User beware. Today's web browsers offer more security protections than ever, but according to security experts, they do little to protect people surfing the net from some the web's oldest and most crippling threats.
Like nuclear stockpiles during the Cold War, new safety features amassed in Firefox, Internet Explorer and Opera are part of an arms-race mentality that leaves online criminal gangs plenty of room to launch attacks. What's more, the new protections often take years to be implemented and months to circumvent. Meanwhile, shortcomings that have bedeviled all browsers since the advent of the World Wide Web go unaddressed.
Earlier this week, Mozilla patted itself on the back for adding a security feature to Version 3 of Firefox that's of only marginal benefit its users. It prevents users from accessing a list of websites known by Google, and possibly others, to be spreading malware. Opera Software, in a move its CEO proclaimed "is reinventing Web-based threat detection," added a similar feature to version 9.5 of its browser released two weeks ago, and Microsoft engineers are building malware blocking into IE 8.
Here's the rub: According to our tests over the past week, the Firefox anti-malware feature frequently failed to block sites compromised by one of the most prevalent SQL injection exploits menacing the web. Outcomes varied from minute to minute, but clicking on results returned from searches such as this and this (we strongly recommend you don't try this at home) led us to dozens of compromised websites even with Firefox's gee-whiz malware protection feature turned on.
Firefox 3 does block nihao11.com and the half-dozen or so other domain names that are referenced in the injection attack, so there is some benefit to the feature. But its inability to flag a huge number of websites that have been compromised shows the limits to such an approach. Similarly, researchers from Websense report here that they "found multiple phishing pages that still made it through" anti-phishing mechanisms that have existed for more than a year in Firefox. Because they're based on static blacklists based on behavior reported weeks or months earlier, these features often fail to detect quick-moving threats.
"These little anti-phishing things and anti-malware things, I'm not buying them," says Jeremiah Grossman, CTO of web application security firm WhiteHat Security. "Are we less likely to get hacked as a result of these features? No. If I was really the evil guy, I'll send you to a hacked up blog page with Firefox 3 and you won't have a good day."
Still waiting for Firefox to flag this site as a malware pusher
Meanwhile, within hours of Firefox 3 being released, researchers reported a security bug that could allow miscreants to execute hostile code on machines running the new browser.

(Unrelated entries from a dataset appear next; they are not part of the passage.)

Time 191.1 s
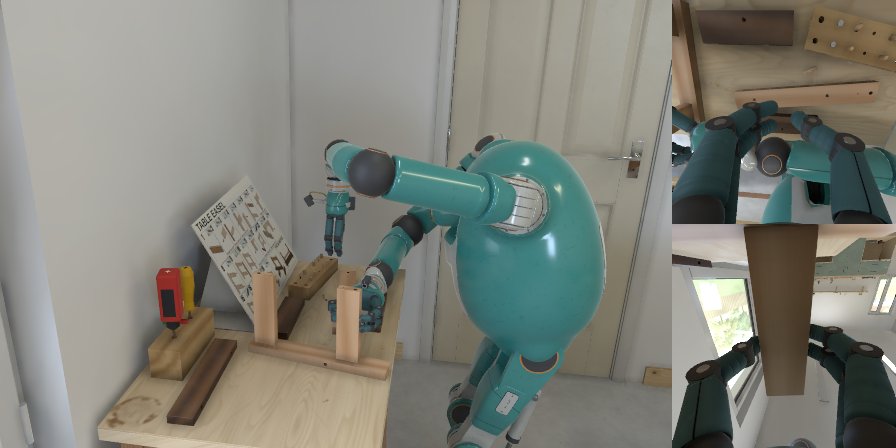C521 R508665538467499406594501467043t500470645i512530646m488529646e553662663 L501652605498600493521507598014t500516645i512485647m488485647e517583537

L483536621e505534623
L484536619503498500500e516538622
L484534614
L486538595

Like IE, Opera and every other browser on the planet, Firefox also remains vulnerable to a variety of attacks that are as old as the World Wide Web. They allow miscreants to inflict all kinds of damage, including stealing a user's browsing history, spoofing trusted websites through cross-site scripting attacks (XSS), stealing user authentication credentials to banking sites and providing easy access to corporate intranets and end-user machines.
"I wouldn't tell you not to use the internet, but I would certainly never tell you you're safe, which is a pretty horrible thing to say to someone," says Robert Hansen, CEO of secTheory, a security firm that specializes in security of web applications. "I really don't think people are in a good position from a technology perspective to defend themselves with what they're given by default in a browser."
Crisis of confidence
The situation is so dire in the minds of many security experts that they no longer trust any browser to keep them safe without taking extraordinary security measures. Grossman, for example, uses Firefox with the NoScript, Flashblock, SafeHistory, Adblock Plus and CustomizeGoogle add-ons for most of his web surfing, all to improve on the less-than-ideal state of today's web. When visiting financial sites, he switches to an obscure browser that he refuses to name. By treading off the beaten path, he says, he's less likely to get hit by an exotic zero-day exploit, which can sell on the underground market for tens of thousands of dollars if it targets a popular browser.
The obscure browser "is technically not more or less secure, it's just less targeted, which is the only thing I care about," Grossman says. As extreme as it may sound to some, Grossman says his browsing regimen is less hardcore than other people he knows in the security industry. Indeed, some of the more paranoid have entire physical machines reserved solely for sensitive transactions, employ boot-only browsers via CD-ROMs, or use virtual machines with limited features for the same purpose.
"I have very low confidence in any of the browsers' ability to keep me safe," says Don Jackson, a researcher with security provider SecureWorks. "What I have confidence in is the bad guys." One of the chief problems Jackson identifies with browser design these days: "Functionality is implemented first and security is tacked on."